The odd thing about this release is the liberty taken with the songs on the discs themselves. The actual selist reads like this contains portions of the show:

Main Set First Encore Second Encore
  1. Release
  2. Go
  3. Last Exit
  4. Spin the Black Circle
  5. Tremor Christ
  6. Corduroy
  7. Whipping
  8. I Got Shit
  9. Dissident
  10. Even Flow
  11. Improv/Sick o’ Pussies
  12. Deep
  13. Jeremy
  14. Glorified G
  1. Daughter/
    (This Boy)/
    (The Real Me)/
  2. Animal
  3. Habit
  4. Jam/Lukin
  5. Not for You
  6. Little Wing (teaser)
  7. Elderly Woman
  8. Immortality
  9. Alive
  10. Porch
  1. Everyday People
  2. Let My Love Open the Door
  3. Better Man
  4. Rearviewmirror
  5. Black
  6. Blood
  1. Yellow Ledbetter

The intro of “Release” is the song’s usual start as the calm before the storm, yielding to a flurry of heavy and mid-tempo songs including “Go”, “Whipping” and “Corduroy”. A monster “Daughter” with its four song tags(!) brings the intimacy of this stadium down to the size of a campfire. The then-new songs “Habit and “Lukin” peak the crowd’s interested before the one-two punch of “Alive” and “Porch” to end the 24-song first set. Rare covers “Everyday People” and “Let My Love Open the Door” start the heavyweight first encore, continuing with “Better Man”, “RVM”, “Black”. “Blood” ends in a snarl of drums, feedback and screaming – a sonic tempest twisting Chicago like a tornado. “Yellow Ledbetter” serves as CPR for a crowd that has witnessed the longest Pearl Jam show at the time.

In other words, Pearl Jams are masters of show flow, and this setlist is the quintessential example.

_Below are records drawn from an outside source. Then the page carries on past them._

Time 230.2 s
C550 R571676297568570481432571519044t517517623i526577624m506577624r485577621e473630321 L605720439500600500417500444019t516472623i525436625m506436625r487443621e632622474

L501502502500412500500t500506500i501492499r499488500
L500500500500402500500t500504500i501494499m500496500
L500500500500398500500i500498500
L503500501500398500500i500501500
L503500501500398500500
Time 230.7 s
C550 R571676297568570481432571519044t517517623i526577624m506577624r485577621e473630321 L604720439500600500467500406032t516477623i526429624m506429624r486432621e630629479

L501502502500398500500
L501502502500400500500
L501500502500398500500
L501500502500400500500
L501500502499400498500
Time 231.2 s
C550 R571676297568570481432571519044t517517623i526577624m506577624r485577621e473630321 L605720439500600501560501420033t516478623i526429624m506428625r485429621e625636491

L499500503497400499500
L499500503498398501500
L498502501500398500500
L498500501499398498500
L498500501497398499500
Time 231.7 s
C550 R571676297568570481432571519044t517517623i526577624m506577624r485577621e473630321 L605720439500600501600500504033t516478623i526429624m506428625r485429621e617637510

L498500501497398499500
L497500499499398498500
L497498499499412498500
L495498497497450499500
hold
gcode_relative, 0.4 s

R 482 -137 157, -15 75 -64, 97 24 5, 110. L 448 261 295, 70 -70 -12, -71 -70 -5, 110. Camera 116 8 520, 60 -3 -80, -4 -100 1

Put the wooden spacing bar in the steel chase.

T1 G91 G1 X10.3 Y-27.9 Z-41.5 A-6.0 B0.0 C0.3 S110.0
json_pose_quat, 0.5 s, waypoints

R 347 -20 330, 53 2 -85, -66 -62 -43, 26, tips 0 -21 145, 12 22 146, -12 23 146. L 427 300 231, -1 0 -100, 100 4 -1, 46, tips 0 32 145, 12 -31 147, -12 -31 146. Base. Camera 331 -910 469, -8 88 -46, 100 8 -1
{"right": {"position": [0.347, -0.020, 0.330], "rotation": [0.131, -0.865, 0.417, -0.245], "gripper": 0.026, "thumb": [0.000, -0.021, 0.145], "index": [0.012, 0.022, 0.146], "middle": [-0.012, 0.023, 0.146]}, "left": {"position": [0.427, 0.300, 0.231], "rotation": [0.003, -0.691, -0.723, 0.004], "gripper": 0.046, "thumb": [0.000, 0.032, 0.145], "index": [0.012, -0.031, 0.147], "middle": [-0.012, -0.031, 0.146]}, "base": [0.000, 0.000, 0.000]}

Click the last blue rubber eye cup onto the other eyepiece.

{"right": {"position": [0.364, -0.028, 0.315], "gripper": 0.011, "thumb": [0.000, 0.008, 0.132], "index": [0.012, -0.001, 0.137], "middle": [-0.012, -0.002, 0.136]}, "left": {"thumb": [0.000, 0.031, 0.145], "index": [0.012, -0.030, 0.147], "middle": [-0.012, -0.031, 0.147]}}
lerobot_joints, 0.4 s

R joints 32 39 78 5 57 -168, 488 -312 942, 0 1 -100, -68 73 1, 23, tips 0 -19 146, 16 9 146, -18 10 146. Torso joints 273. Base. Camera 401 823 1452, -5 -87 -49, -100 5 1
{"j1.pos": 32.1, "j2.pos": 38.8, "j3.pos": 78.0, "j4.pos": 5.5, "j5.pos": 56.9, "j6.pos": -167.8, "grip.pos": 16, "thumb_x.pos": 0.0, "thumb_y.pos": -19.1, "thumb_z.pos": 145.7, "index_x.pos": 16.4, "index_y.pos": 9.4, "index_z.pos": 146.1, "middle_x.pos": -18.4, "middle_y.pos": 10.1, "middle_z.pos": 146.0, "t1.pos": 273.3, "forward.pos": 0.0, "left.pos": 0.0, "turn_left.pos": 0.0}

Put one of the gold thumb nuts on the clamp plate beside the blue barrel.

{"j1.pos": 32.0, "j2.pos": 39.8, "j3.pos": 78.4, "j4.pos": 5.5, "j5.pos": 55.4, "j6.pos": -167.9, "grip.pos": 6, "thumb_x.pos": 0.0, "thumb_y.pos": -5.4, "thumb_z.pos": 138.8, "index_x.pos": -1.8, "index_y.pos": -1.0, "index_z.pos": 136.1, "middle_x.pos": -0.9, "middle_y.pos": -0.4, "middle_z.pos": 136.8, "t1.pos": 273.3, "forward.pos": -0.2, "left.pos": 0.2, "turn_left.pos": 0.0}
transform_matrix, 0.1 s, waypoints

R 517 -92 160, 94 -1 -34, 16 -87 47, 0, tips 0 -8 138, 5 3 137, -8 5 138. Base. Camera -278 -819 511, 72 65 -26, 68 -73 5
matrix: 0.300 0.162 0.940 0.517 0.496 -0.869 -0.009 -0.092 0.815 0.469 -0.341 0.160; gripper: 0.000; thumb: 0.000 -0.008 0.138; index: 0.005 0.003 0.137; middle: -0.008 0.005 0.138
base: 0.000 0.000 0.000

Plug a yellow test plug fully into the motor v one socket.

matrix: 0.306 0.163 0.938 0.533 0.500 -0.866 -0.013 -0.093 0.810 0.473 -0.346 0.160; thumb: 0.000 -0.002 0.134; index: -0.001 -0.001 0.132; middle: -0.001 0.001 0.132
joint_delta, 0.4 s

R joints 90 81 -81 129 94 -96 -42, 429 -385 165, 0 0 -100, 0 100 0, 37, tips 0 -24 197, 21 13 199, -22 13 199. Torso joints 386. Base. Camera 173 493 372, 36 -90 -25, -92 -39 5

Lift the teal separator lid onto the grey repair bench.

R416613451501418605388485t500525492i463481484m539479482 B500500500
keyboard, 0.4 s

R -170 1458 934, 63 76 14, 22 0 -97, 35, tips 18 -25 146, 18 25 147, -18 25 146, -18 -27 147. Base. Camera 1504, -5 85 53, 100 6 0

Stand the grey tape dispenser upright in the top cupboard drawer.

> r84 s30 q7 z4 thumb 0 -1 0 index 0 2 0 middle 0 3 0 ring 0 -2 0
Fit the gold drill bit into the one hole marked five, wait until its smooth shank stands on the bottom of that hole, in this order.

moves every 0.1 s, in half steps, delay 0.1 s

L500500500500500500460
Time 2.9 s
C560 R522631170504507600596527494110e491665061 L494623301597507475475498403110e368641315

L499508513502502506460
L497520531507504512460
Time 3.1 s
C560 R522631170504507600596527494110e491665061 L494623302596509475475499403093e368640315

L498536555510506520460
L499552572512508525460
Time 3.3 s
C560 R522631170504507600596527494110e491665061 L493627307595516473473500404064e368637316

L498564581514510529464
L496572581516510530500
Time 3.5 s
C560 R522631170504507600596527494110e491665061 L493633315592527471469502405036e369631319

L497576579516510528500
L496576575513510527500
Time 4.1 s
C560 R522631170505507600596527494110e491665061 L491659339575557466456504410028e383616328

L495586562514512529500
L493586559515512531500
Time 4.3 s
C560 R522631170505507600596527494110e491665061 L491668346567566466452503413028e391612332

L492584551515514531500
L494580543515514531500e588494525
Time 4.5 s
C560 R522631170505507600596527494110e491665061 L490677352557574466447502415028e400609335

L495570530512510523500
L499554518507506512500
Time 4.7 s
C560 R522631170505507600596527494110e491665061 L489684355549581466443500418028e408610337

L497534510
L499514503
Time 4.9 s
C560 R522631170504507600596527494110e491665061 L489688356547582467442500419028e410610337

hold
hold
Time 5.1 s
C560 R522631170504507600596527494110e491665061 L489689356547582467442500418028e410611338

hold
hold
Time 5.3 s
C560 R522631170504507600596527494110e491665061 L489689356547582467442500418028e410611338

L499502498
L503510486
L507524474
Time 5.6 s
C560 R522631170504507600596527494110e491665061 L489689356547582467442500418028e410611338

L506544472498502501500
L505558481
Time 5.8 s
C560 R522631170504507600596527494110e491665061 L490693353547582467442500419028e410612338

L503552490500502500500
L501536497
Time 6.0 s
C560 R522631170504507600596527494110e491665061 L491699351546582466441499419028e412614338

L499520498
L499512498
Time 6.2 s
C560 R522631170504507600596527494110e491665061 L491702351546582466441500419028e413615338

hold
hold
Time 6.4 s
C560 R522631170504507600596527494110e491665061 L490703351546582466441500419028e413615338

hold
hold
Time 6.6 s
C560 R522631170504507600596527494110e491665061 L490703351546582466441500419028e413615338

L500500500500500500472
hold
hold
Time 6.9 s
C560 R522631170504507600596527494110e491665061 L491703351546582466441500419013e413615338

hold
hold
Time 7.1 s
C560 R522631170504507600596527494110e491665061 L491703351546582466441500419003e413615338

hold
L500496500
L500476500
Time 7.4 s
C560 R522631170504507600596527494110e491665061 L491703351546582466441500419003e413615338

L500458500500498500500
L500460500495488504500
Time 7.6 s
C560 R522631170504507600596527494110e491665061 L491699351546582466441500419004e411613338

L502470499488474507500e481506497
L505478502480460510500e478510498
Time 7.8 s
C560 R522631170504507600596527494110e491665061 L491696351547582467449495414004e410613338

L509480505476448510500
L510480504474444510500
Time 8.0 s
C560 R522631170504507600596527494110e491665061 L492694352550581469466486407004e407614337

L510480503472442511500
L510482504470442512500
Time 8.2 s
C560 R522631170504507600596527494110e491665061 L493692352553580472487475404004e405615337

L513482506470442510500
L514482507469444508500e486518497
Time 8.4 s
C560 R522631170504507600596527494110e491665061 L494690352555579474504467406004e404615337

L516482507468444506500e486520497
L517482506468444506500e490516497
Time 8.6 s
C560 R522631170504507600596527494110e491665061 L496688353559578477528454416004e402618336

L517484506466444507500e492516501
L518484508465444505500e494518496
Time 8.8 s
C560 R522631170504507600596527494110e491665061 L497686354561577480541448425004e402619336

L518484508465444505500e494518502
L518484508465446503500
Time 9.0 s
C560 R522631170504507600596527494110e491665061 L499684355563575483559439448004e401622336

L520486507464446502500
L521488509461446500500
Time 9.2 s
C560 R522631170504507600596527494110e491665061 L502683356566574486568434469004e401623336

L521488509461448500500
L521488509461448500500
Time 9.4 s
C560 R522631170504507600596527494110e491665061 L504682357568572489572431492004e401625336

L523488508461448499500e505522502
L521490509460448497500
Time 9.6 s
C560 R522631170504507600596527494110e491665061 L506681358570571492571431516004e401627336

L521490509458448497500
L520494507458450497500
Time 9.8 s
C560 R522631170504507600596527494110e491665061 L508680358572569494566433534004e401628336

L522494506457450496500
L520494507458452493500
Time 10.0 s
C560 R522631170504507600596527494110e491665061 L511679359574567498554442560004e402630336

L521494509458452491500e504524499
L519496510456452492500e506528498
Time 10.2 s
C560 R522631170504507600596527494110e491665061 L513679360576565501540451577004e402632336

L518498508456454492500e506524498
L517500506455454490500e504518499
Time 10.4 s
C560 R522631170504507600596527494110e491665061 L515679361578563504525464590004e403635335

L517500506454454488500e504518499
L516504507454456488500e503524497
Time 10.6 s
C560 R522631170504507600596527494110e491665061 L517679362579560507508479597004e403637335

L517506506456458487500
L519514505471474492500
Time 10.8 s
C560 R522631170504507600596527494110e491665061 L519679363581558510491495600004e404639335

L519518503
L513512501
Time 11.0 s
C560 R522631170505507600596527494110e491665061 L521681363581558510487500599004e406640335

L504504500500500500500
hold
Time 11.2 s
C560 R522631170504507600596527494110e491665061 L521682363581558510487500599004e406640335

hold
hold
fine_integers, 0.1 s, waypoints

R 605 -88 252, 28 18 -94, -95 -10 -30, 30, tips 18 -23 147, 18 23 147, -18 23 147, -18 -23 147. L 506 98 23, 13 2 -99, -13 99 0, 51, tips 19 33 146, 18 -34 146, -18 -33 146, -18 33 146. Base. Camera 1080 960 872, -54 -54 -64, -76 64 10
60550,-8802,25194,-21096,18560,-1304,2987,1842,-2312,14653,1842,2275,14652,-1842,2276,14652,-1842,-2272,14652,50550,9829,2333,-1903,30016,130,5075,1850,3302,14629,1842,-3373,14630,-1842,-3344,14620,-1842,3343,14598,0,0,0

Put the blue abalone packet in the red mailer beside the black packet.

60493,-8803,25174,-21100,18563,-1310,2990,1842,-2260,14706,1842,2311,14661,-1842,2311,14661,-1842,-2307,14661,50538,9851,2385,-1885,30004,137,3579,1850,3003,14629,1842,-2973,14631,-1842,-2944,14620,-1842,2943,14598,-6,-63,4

It is understandable for cost and space reasons that the double-vinyl required the axe of a few songs, but the exclusion of “Release”, “Porch” and “Blood” are startling exemptions considering their positions in the setlist as show-opener and set closers. The double-CD contains some adherence to the setlist, but then somehow diverges into mid-set songs to end the set.

The LP contains portions of the show:

Side One Side Two Side Three Side Four
  1. Go
  2. Spin The Black Circle
  3. Whipping
  4. I Got Id
  5. Last Exit
  1. Daughter / WMA / ABitW
  2. Animal
  3. Elderly Woman…
  4. Alive
  1. Jeremy
  2. EvenFlow
  3. Everyday People
  4. Let My Love Open the Door
  1. Rearviewmirror
  2. Black
  3. Yellow Ledbetter

The CD includes the entire set, but takes liberties with the song order:

Disc One Disc Two
  1. Release
  2. Go
  3. Last Exit
  4. Spin the Black Circle
  5. Tremor Christ
  6. Whipping
  7. I got id
  8. even flow
  9. Deep
  10. Jeremy
  11. Glorified G
  12. Daughter
  13. Animal
  14. Habit
  15. Elderly Woman
  1. Immortality
  2. Alive
  3. Porch
  4. Everyday People
  5. Let My Love Open the Door
  6. Rearviewmirror
  7. Black
  8. Blood
  9. Yellow Ledbetter
  10. Corduroy
  11. Dissident
  12. Not For You
  13. Better Man

Now almost eight years after its initial release, collectors are having a hard time getting their hands on this rare piece. With such a limited production amount, and although it is not an official Pearl Jam release, Spin The Black Circle/Live At Soldier Field remains one of the most sought after pieces around. With such beautiful packaging and live Pearl Jam on marbled, colored vinyl, what’s not to like?